Simultaneous Equations

An equation in mathematics is a mathematical statement stating that two objects should be equal. Two expressions on each side of an equal sign (=) make up an equation. There are two or more variables in it. In other words, the L.H.S value must equal the R.H.S value. It is necessary to verify the equivalence of an equation while substituting the values of the variables. In mathematics, there are various forms of equations. 

Simultaneous equations:

Two or more quantities are related by two or more equations in a simultaneous equation. It consists of a small number of independent equations. Simultaneous equations are sometimes known as systems of equations since they are made up of a finite number of equations for which a common solution is sought.
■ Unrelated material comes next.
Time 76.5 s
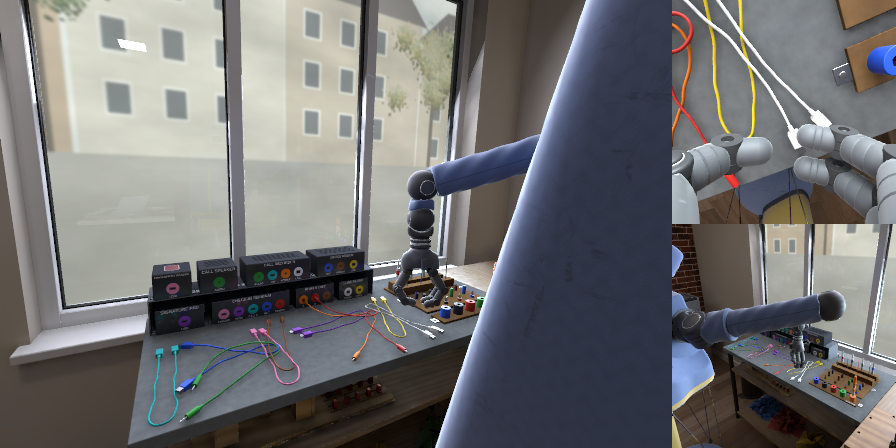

To solve the equations, we must first determine the values of the variables involved. 

A system of equations, often known as a set of simultaneous equations, can be characterised as follows: 

1. Simultaneous linear equations

2. Simultaneous non-linear equations

3. System of bilinear equations

4. Simultaneous polynomial equations

5. System of differential equations

Methods for solving simultaneous equations:

Various approaches can be used to solve simultaneous linear equations. Substitution, elimination, and the augmented matrix method are three alternative approaches of solving simultaneous equations. The two simplest strategies will successfully solve the simultaneous equations to obtain correct solutions among these three ways. We will explain these two fundamental strategies in this article, namely, 

1. Elimination method

2. Substitution method

3. Comparison method

Apart from those methods, Cramer’s rule can be used to solve a system of linear equations. If the simultaneous linear equations have only two variables, we can solve them using the cross-multiplication approach. 

Elimination method:

Example: Using the elimination method, solve the following simultaneous equations. 

4a + 5b = 12

3a – 5b = 9 

Solution: The given equations are, 

4a + 5b = 12…….(1)

3a – 5b = 9……….(2)

Variable ‘b’ has the same sign as the other equation and has the same coefficient. To get rid of the variable ‘b,’ add equations 1 and 2. 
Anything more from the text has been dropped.